16 avril 2020 Article Culture

(Photo : Richard Wright photographié by Carl Van Vechten, en 1939)

En 1947, à l’âge de 39 ans, Richard Wright quittait l’Amérique pour Paris, où il est resté jusqu’à sa mort en 1960, espérant fuir le racisme américain et les attaques du FBI, comme bien d’autres intellectuels, notamment noirs, l’avaient fait avant et l’ont fait après lui. Prenant la mesure de la place des Noirs aux États-Unis, il a ainsi quitté le pays qui l’a vu naître et se battre.

Dans le Sud de la misère…

Parmi les premiers auteurs engagés noirs à accéder à une reconnaissance nationale avec ses « protest novels », ou romans engagés, Wright nous parle des lâchetés de la morale humaine dont il a fait l’expérience et les frais pendant son enfance. Né à deux pas des rives du Mississippi, dans l’État du même nom, il décrivait son Sud natal comme « un immense ghetto noir, une immense prison dans laquelle les Blancs sont les geôliers et les Noirs les détenus ». De ces premières années dans les décennies 1910 et 1920, Wright nous a notamment livré Les Enfants de l’Oncle Tom (1938), un recueil de nouvelles sur le Sud rural, et Black Boy (1945), son autobiographie.

Dans celle-ci se côtoient la faim de nourriture et la soif de littérature, au milieu des églises, des combats illégaux et des bars. Ballotté d’école en école au rythme des drames familiaux, il a fini par accéder à la littérature, découvrant que les mots peuvent être maniés comme des « armes » et par obtenir un premier diplôme avant de chercher du travail, alternant les emplois de garçon d’hôtel, livreur, ou ‘boy’ à tout faire dans des commerces – avant de rejoindre le Nord en 1928 : il avait alors 20 ans.
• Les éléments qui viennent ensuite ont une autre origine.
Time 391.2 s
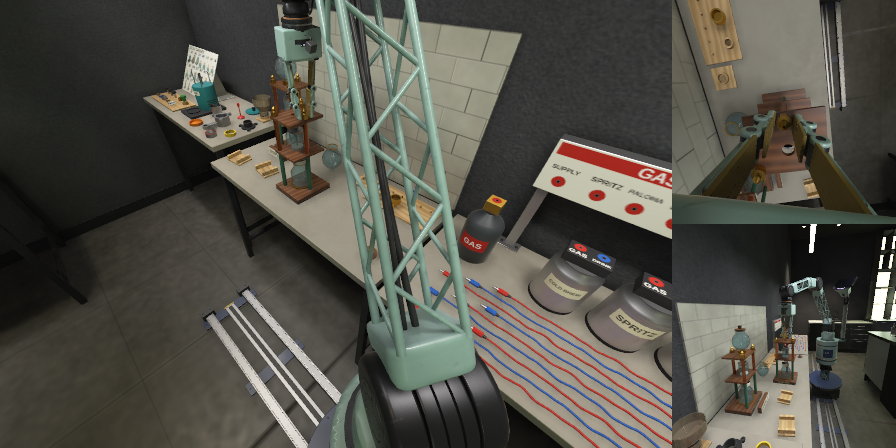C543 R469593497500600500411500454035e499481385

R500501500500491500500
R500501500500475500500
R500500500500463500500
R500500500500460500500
Cette autobiographie, qui nous montre la cruauté du régime de ségrégation raciale au travers des yeux d’un enfant, fut qualifiée d’« obscène » par le sénateur démocrate du Mississippi Theodore Bilbo lors de sa parution.
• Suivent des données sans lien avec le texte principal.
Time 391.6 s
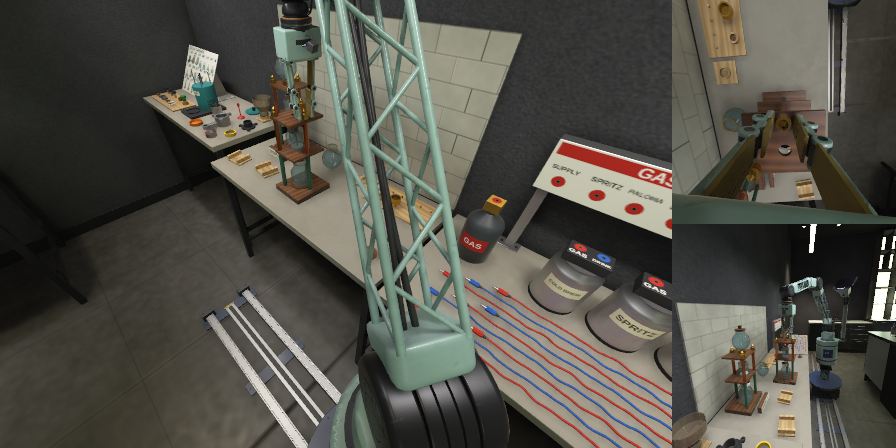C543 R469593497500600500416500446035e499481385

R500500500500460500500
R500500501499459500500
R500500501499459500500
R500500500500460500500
Dans les nouvelles de Wright, le climat de terreur provoqué par les exactions de suprémacistes blancs, souvent transmis avec des précisions saisissantes, ont pour pendant la mise en valeur des moments de courage humain permettant d’y faire face, trop peu nombreux et pourtant si nécessaires. On perçoit l’organisation d’une communauté, l’entraide qui y règne pour survivre, mais aussi l’impensable résistance individuelle, parfois simplement morale, parfois aussi accompagnée d’un fusil chargé.
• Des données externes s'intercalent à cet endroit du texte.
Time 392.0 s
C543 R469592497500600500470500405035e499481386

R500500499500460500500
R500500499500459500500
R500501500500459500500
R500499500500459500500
… jusqu’au Nord des prolétaires

Comme plus d’un million d’Afro-Américains dans les années 1920 et 1930, Wright a beaucoup déménagé au gré des opportunités (et des expulsions), puis a fini par quitter le Sud pour Chicago où il a travaillé dans des emplois peu qualifiés. Caractéristique de l’époque : alors qu’il avait passé avec succès une première sélection pour devenir postier, il rata l’examen médical pour devenir fonctionnaire, car trop chétif du fait de sa malnutrition. Il est donc retourné dans les arrière-cuisines pour faire la plonge – avant de finalement accéder au poste l’année suivante. Il fréquentait alors un groupe littéraire local, mais se sentait étranger à ces jeunes qui, bien que vivants les mêmes quartiers du fait de la ségrégation, étaient issus de milieux petits-bourgeois et ne connaissaient ni la promiscuité des logements populaires, ni les cafards dans l’évier. Une expérience lui révéla tout particulièrement le dénuement dans lequel vivaient ses camarades de classe et de couleur : alors qu’il faisait du porte-à-porte pour vendre des polices d’assurances (une activité normalement juteuse mais discutable, ce qui l’amena à arrêter ce travail), il a découvert l’intérieur de dizaines d’appartements de plus en plus dégradés à mesure que la crise prenait de l’ampleur.

Dans les années 1930, les travailleurs américains se radicalisaient, et les intellectuels aussi. À l’instar des grands noms de la littérature afro-américaine – tels que Langston Hughes ou, plus tard, Ralph Ellison qu’il a encouragé –, Wright rejoignit les clubs littéraires du Parti communiste (le « John Reed Club ») puis le parti tout court en 1934, comme de nombreux ouvriers et métayers afro-américains, que les militants du PC cherchaient à organiser. La crise frappant durement les ghettos du South Side de Chicago, il se retrouva à naviguer entre divers emplois, d’ouvrier sur des chantiers de travaux publics à employé d’hôpital, ou encore balayeur de rue. Il fut finalement embauché dans un centre pour jeunes délinquants du South Side, puis par la Federal Writer’s Association (issue du volet culturel du New Deal, qui visait principalement à établir des guides de tourisme et à laquelle de nombreux écrivains collaborèrent).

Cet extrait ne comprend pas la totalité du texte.